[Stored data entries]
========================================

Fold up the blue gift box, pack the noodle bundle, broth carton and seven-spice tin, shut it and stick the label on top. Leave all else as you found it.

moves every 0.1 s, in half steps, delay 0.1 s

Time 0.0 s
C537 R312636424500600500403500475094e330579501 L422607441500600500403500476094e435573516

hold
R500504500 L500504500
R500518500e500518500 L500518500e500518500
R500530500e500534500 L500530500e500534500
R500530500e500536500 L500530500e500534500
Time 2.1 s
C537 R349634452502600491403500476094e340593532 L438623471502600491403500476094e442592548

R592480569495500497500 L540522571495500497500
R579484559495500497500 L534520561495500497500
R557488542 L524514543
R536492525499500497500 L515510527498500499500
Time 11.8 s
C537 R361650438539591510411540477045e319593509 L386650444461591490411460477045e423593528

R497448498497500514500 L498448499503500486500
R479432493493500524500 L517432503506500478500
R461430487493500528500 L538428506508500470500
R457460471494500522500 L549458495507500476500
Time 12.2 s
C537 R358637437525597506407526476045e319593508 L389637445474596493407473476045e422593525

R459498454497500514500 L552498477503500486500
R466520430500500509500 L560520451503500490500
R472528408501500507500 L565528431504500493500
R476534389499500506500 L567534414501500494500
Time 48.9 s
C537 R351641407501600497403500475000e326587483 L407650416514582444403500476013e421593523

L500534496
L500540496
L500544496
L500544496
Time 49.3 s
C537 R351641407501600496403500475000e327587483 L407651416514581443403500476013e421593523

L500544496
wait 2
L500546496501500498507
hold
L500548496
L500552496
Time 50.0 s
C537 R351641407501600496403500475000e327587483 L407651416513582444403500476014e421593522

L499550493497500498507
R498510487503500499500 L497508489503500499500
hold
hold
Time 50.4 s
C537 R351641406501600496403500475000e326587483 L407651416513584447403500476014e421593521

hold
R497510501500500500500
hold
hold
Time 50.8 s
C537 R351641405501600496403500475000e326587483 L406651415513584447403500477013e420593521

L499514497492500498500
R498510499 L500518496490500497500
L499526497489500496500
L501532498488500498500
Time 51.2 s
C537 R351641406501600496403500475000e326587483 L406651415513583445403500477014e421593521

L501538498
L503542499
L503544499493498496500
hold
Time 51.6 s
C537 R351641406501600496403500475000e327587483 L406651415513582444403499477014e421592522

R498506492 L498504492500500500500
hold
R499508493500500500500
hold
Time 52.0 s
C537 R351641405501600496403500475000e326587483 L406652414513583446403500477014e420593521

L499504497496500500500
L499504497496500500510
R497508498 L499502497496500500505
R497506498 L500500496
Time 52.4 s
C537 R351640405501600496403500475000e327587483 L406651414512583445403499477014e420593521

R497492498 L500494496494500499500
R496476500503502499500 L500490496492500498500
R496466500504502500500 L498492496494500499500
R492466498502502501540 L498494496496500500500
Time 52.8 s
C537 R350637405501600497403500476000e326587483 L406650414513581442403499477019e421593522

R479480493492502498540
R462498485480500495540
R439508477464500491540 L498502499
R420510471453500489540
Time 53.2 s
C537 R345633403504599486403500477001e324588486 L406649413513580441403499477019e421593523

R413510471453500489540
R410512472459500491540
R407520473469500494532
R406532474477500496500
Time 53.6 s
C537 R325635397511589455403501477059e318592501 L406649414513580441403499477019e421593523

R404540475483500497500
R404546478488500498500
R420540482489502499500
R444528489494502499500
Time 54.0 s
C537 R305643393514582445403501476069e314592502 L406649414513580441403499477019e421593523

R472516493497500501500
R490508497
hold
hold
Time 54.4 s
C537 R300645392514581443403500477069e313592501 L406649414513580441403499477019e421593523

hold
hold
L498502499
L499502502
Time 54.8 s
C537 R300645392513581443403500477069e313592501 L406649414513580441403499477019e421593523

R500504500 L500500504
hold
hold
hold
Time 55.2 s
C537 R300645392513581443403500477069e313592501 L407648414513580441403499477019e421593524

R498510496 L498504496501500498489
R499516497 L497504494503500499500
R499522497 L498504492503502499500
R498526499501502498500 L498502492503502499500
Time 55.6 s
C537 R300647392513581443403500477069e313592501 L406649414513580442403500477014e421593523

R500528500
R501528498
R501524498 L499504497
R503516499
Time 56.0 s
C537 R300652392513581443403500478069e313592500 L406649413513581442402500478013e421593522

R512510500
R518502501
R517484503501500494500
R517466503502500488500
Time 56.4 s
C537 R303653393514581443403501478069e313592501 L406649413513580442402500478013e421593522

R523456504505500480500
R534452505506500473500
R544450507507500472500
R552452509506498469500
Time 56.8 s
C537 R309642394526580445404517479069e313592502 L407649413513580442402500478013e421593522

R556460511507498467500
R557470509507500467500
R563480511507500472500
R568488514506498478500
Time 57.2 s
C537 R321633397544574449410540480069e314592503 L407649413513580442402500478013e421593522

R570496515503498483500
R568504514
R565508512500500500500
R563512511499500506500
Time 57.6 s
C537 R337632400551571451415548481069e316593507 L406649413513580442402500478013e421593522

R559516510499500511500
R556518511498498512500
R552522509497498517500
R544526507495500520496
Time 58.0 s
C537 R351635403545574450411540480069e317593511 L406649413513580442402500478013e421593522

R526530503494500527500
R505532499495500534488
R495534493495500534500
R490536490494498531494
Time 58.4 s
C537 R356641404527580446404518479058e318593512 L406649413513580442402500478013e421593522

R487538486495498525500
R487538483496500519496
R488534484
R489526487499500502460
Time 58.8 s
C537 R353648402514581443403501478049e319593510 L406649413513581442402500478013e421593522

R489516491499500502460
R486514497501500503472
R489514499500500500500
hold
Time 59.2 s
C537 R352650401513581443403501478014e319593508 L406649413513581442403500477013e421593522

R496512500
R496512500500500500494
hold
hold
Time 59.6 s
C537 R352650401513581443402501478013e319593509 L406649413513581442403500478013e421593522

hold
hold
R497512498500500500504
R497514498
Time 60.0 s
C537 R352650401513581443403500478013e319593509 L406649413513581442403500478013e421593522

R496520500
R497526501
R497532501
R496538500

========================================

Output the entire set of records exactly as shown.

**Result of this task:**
Fold up the blue gift box, pack the noodle bundle, broth carton and seven-spice tin, shut it and stick the label on top. Leave all else as you found it.

moves every 0.1 s, in half steps, delay 0.1 s

Time 0.0 s
C537 R312636424500600500403500475094e330579501 L422607441500600500403500476094e435573516

hold
R500504500 L500504500
R500518500e500518500 L500518500e500518500
R500530500e500534500 L500530500e500534500
R500530500e500536500 L500530500e500534500
Time 2.1 s
C537 R349634452502600491403500476094e340593532 L438623471502600491403500476094e442592548

R592480569495500497500 L540522571495500497500
R579484559495500497500 L534520561495500497500
R557488542 L524514543
R536492525499500497500 L515510527498500499500
Time 11.8 s
C537 R361650438539591510411540477045e319593509 L386650444461591490411460477045e423593528

R497448498497500514500 L498448499503500486500
R479432493493500524500 L517432503506500478500
R461430487493500528500 L538428506508500470500
R457460471494500522500 L549458495507500476500
Time 12.2 s
C537 R358637437525597506407526476045e319593508 L389637445474596493407473476045e422593525

R459498454497500514500 L552498477503500486500
R466520430500500509500 L560520451503500490500
R472528408501500507500 L565528431504500493500
R476534389499500506500 L567534414501500494500
Time 48.9 s
C537 R351641407501600497403500475000e326587483 L407650416514582444403500476013e421593523

L500534496
L500540496
L500544496
L500544496
Time 49.3 s
C537 R351641407501600496403500475000e327587483 L407651416514581443403500476013e421593523

L500544496
wait 2
L500546496501500498507
hold
L500548496
L500552496
Time 50.0 s
C537 R351641407501600496403500475000e327587483 L407651416513582444403500476014e421593522

L499550493497500498507
R498510487503500499500 L497508489503500499500
hold
hold
Time 50.4 s
C537 R351641406501600496403500475000e326587483 L407651416513584447403500476014e421593521

hold
R497510501500500500500
hold
hold
Time 50.8 s
C537 R351641405501600496403500475000e326587483 L406651415513584447403500477013e420593521

L499514497492500498500
R498510499 L500518496490500497500
L499526497489500496500
L501532498488500498500
Time 51.2 s
C537 R351641406501600496403500475000e326587483 L406651415513583445403500477014e421593521

L501538498
L503542499
L503544499493498496500
hold
Time 51.6 s
C537 R351641406501600496403500475000e327587483 L406651415513582444403499477014e421592522

R498506492 L498504492500500500500
hold
R499508493500500500500
hold
Time 52.0 s
C537 R351641405501600496403500475000e326587483 L406652414513583446403500477014e420593521

L499504497496500500500
L499504497496500500510
R497508498 L499502497496500500505
R497506498 L500500496
Time 52.4 s
C537 R351640405501600496403500475000e327587483 L406651414512583445403499477014e420593521

R497492498 L500494496494500499500
R496476500503502499500 L500490496492500498500
R496466500504502500500 L498492496494500499500
R492466498502502501540 L498494496496500500500
Time 52.8 s
C537 R350637405501600497403500476000e326587483 L406650414513581442403499477019e421593522

R479480493492502498540
R462498485480500495540
R439508477464500491540 L498502499
R420510471453500489540
Time 53.2 s
C537 R345633403504599486403500477001e324588486 L406649413513580441403499477019e421593523

R413510471453500489540
R410512472459500491540
R407520473469500494532
R406532474477500496500
Time 53.6 s
C537 R325635397511589455403501477059e318592501 L406649414513580441403499477019e421593523

R404540475483500497500
R404546478488500498500
R420540482489502499500
R444528489494502499500
Time 54.0 s
C537 R305643393514582445403501476069e314592502 L406649414513580441403499477019e421593523

R472516493497500501500
R490508497
hold
hold
Time 54.4 s
C537 R300645392514581443403500477069e313592501 L406649414513580441403499477019e421593523

hold
hold
L498502499
L499502502
Time 54.8 s
C537 R300645392513581443403500477069e313592501 L406649414513580441403499477019e421593523

R500504500 L500500504
hold
hold
hold
Time 55.2 s
C537 R300645392513581443403500477069e313592501 L407648414513580441403499477019e421593524

R498510496 L498504496501500498489
R499516497 L497504494503500499500
R499522497 L498504492503502499500
R498526499501502498500 L498502492503502499500
Time 55.6 s
C537 R300647392513581443403500477069e313592501 L406649414513580442403500477014e421593523

R500528500
R501528498
R501524498 L499504497
R503516499
Time 56.0 s
C537 R300652392513581443403500478069e313592500 L406649413513581442402500478013e421593522

R512510500
R518502501
R517484503501500494500
R517466503502500488500
Time 56.4 s
C537 R303653393514581443403501478069e313592501 L406649413513580442402500478013e421593522

R523456504505500480500
R534452505506500473500
R544450507507500472500
R552452509506498469500
Time 56.8 s
C537 R309642394526580445404517479069e313592502 L407649413513580442402500478013e421593522

R556460511507498467500
R557470509507500467500
R563480511507500472500
R568488514506498478500
Time 57.2 s
C537 R321633397544574449410540480069e314592503 L407649413513580442402500478013e421593522

R570496515503498483500
R568504514
R565508512500500500500
R563512511499500506500
Time 57.6 s
C537 R337632400551571451415548481069e316593507 L406649413513580442402500478013e421593522

R559516510499500511500
R556518511498498512500
R552522509497498517500
R544526507495500520496
Time 58.0 s
C537 R351635403545574450411540480069e317593511 L406649413513580442402500478013e421593522

R526530503494500527500
R505532499495500534488
R495534493495500534500
R490536490494498531494
Time 58.4 s
C537 R356641404527580446404518479058e318593512 L406649413513580442402500478013e421593522

R487538486495498525500
R487538483496500519496
R488534484
R489526487499500502460
Time 58.8 s
C537 R353648402514581443403501478049e319593510 L406649413513581442402500478013e421593522

R489516491499500502460
R486514497501500503472
R489514499500500500500
hold
Time 59.2 s
C537 R352650401513581443403501478014e319593508 L406649413513581442403500477013e421593522

R496512500
R496512500500500500494
hold
hold
Time 59.6 s
C537 R352650401513581443402501478013e319593509 L406649413513581442403500478013e421593522

hold
hold
R497512498500500500504
R497514498
Time 60.0 s
C537 R352650401513581443403500478013e319593509 L406649413513581442403500478013e421593522

R496520500
R497526501
R497532501
R496538500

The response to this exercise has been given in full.